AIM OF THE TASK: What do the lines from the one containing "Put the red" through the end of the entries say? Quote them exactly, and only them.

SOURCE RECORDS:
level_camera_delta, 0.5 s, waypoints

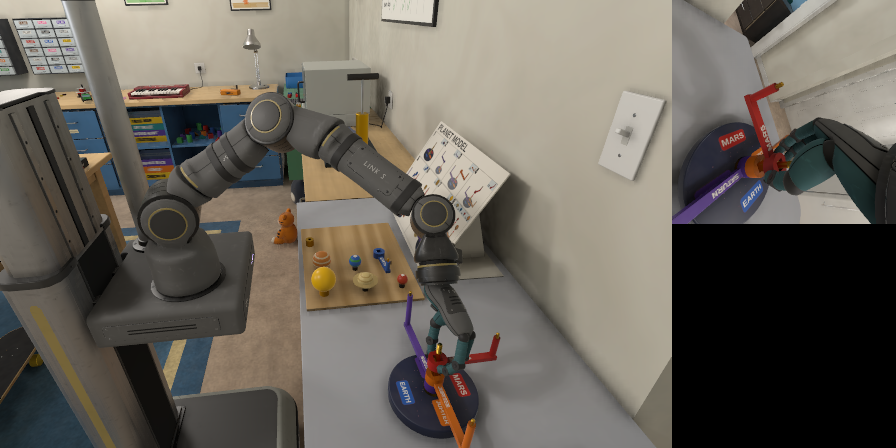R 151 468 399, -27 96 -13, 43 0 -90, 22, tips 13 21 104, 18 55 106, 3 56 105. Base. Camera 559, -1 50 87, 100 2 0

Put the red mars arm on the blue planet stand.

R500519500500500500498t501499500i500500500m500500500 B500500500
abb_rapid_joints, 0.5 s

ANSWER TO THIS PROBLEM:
Put the red mars arm on the blue planet stand.

R500519500500500500498t501499500i500500500m500500500 B500500500
abb_rapid_joints, 0.5 s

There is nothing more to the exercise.